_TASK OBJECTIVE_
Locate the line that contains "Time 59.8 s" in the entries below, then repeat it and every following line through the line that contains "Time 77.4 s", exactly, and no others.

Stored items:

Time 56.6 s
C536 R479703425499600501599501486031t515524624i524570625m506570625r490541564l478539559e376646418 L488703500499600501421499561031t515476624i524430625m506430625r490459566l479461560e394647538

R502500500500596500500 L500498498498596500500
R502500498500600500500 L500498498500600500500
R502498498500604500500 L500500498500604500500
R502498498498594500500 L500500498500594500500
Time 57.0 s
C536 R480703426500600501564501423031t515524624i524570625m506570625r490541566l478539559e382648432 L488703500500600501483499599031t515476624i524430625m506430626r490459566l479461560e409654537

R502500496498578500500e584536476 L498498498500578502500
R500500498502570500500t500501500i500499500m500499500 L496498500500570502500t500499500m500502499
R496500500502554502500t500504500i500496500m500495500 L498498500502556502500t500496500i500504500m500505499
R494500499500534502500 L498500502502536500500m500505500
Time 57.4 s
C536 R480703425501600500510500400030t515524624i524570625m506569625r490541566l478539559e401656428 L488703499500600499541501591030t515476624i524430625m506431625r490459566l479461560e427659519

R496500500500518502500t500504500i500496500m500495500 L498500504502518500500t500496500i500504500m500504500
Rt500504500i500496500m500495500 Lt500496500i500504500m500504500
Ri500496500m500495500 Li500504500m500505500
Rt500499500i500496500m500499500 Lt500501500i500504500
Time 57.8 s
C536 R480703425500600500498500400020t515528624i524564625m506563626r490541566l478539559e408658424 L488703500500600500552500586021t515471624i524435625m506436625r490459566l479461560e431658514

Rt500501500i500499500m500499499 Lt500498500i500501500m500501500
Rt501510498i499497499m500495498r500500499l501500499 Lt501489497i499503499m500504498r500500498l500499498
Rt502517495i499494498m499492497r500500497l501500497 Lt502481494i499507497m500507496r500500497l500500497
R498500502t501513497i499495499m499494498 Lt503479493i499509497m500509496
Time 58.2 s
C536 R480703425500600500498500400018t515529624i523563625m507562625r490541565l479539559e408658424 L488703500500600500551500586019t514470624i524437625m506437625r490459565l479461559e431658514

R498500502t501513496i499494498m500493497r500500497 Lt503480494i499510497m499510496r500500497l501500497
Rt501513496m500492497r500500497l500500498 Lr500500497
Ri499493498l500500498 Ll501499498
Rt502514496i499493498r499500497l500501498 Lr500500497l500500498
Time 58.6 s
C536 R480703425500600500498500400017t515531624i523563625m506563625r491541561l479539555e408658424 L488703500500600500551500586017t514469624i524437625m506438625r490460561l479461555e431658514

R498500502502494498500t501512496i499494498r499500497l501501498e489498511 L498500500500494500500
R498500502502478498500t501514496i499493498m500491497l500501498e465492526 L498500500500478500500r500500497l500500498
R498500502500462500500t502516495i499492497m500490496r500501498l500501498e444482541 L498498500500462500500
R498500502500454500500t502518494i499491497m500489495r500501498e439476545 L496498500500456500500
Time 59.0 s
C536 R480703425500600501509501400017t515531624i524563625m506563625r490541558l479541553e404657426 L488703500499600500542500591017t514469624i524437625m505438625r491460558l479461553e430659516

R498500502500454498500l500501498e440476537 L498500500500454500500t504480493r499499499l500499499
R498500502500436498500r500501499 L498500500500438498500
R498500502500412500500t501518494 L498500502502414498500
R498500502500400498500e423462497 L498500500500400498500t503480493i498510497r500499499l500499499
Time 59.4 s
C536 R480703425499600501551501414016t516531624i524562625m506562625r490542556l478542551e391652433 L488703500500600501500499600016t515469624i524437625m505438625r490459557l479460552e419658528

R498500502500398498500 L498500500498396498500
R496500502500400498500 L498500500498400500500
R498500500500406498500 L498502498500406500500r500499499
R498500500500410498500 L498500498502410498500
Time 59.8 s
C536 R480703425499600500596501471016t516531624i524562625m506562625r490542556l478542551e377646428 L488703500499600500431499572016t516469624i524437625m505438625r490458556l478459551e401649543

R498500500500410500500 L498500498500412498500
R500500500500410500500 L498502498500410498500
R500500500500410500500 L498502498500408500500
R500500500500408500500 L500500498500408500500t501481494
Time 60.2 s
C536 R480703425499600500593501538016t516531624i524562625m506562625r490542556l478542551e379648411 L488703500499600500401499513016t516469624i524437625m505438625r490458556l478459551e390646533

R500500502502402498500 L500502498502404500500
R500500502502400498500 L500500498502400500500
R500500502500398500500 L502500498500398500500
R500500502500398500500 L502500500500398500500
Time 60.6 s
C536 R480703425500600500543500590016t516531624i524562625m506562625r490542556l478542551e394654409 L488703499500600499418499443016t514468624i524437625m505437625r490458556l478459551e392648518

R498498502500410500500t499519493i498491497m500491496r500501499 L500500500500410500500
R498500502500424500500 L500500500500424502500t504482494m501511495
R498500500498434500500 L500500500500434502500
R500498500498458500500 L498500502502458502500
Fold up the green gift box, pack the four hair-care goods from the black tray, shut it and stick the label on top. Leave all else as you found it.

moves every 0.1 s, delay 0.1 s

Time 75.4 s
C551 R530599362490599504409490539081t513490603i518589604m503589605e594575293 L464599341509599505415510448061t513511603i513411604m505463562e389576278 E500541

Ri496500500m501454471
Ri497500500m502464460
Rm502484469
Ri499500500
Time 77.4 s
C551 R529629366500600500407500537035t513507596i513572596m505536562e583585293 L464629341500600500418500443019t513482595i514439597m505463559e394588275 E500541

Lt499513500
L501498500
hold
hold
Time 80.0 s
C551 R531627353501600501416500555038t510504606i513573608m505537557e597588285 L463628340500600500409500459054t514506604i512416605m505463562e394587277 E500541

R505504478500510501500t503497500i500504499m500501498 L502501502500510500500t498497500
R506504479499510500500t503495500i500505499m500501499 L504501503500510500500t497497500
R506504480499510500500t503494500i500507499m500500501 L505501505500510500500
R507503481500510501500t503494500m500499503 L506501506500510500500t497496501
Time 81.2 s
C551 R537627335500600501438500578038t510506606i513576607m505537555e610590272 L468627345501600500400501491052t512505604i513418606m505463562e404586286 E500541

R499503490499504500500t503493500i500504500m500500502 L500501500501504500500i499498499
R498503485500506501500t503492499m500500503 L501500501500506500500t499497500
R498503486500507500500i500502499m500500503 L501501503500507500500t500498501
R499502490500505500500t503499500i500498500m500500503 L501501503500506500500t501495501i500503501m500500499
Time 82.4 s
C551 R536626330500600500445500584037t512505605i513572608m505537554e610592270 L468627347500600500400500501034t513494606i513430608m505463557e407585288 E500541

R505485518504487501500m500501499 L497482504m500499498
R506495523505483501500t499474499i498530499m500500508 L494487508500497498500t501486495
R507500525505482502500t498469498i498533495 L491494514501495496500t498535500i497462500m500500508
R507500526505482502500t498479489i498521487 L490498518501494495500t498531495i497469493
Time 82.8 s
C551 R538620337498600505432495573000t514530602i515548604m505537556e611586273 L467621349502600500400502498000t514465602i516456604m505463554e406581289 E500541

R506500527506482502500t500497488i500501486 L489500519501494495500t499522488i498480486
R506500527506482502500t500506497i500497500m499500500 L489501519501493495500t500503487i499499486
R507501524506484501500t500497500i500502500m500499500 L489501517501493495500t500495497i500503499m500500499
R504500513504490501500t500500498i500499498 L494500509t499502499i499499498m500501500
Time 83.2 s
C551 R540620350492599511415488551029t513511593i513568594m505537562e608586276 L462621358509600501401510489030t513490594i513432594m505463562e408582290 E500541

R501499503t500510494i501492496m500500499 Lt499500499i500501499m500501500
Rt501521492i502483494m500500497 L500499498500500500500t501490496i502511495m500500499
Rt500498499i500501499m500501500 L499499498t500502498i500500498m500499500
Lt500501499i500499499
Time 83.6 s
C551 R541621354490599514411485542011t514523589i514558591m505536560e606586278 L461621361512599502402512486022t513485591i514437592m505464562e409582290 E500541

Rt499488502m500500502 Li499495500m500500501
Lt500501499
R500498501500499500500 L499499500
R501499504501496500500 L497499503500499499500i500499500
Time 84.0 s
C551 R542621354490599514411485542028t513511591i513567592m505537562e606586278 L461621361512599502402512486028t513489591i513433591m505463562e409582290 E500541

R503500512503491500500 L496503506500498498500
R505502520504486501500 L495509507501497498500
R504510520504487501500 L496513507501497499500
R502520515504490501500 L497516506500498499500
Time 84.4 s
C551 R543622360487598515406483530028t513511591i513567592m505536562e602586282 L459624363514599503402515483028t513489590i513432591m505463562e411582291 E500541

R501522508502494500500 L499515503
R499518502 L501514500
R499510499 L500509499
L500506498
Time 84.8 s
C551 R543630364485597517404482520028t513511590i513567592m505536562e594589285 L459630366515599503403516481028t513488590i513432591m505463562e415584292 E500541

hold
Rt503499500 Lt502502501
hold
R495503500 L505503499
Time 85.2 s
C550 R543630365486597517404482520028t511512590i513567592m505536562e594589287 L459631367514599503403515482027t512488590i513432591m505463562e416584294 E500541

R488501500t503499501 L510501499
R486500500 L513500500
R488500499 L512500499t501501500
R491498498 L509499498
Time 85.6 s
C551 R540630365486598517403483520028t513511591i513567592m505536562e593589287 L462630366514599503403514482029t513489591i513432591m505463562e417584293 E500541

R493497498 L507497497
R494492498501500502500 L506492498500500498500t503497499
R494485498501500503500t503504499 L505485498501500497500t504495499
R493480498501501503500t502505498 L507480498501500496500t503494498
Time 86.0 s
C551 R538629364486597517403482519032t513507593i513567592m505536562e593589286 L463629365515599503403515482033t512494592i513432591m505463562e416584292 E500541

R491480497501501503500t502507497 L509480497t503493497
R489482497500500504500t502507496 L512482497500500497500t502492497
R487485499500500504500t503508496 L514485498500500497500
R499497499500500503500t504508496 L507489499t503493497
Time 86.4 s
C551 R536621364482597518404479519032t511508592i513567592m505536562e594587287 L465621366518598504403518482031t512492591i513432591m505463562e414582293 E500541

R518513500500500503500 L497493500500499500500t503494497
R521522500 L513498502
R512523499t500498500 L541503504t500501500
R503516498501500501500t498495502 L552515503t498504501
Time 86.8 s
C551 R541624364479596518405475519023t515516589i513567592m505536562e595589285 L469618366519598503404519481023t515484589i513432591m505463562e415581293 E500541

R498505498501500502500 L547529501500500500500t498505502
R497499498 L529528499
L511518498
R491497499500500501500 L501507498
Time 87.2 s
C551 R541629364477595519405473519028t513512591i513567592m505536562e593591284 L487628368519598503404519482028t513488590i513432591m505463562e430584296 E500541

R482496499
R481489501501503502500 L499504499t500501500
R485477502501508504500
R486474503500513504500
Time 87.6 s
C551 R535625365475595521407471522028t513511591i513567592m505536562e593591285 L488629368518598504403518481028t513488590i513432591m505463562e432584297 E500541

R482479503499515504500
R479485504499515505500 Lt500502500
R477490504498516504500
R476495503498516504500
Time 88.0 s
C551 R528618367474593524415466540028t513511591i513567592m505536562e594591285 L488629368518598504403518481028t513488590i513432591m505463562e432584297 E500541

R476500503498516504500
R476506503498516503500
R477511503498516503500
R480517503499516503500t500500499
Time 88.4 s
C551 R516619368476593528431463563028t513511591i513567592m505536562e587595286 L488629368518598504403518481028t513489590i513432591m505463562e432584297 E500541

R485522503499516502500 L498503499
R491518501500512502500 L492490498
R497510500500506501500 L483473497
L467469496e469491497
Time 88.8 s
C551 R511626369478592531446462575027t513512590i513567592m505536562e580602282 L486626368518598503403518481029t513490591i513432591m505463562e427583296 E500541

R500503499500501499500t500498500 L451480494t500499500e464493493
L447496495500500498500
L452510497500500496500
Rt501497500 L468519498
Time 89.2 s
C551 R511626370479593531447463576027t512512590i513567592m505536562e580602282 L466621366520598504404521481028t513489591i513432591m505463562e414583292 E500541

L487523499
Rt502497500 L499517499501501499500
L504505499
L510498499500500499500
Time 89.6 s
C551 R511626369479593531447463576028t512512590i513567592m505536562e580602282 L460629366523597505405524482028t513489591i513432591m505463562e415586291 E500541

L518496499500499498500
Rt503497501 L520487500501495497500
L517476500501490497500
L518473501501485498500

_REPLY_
Time 59.8 s
C536 R480703425499600500596501471016t516531624i524562625m506562625r490542556l478542551e377646428 L488703500499600500431499572016t516469624i524437625m505438625r490458556l478459551e401649543

R498500500500410500500 L498500498500412498500
R500500500500410500500 L498502498500410498500
R500500500500410500500 L498502498500408500500
R500500500500408500500 L500500498500408500500t501481494
Time 60.2 s
C536 R480703425499600500593501538016t516531624i524562625m506562625r490542556l478542551e379648411 L488703500499600500401499513016t516469624i524437625m505438625r490458556l478459551e390646533

R500500502502402498500 L500502498502404500500
R500500502502400498500 L500500498502400500500
R500500502500398500500 L502500498500398500500
R500500502500398500500 L502500500500398500500
Time 60.6 s
C536 R480703425500600500543500590016t516531624i524562625m506562625r490542556l478542551e394654409 L488703499500600499418499443016t514468624i524437625m505437625r490458556l478459551e392648518

R498498502500410500500t499519493i498491497m500491496r500501499 L500500500500410500500
R498500502500424500500 L500500500500424502500t504482494m501511495
R498500500498434500500 L500500500500434502500
R500498500498458500500 L498500502502458502500
Fold up the green gift box, pack the four hair-care goods from the black tray, shut it and stick the label on top. Leave all else as you found it.

moves every 0.1 s, delay 0.1 s

Time 75.4 s
C551 R530599362490599504409490539081t513490603i518589604m503589605e594575293 L464599341509599505415510448061t513511603i513411604m505463562e389576278 E500541

Ri496500500m501454471
Ri497500500m502464460
Rm502484469
Ri499500500
Time 77.4 s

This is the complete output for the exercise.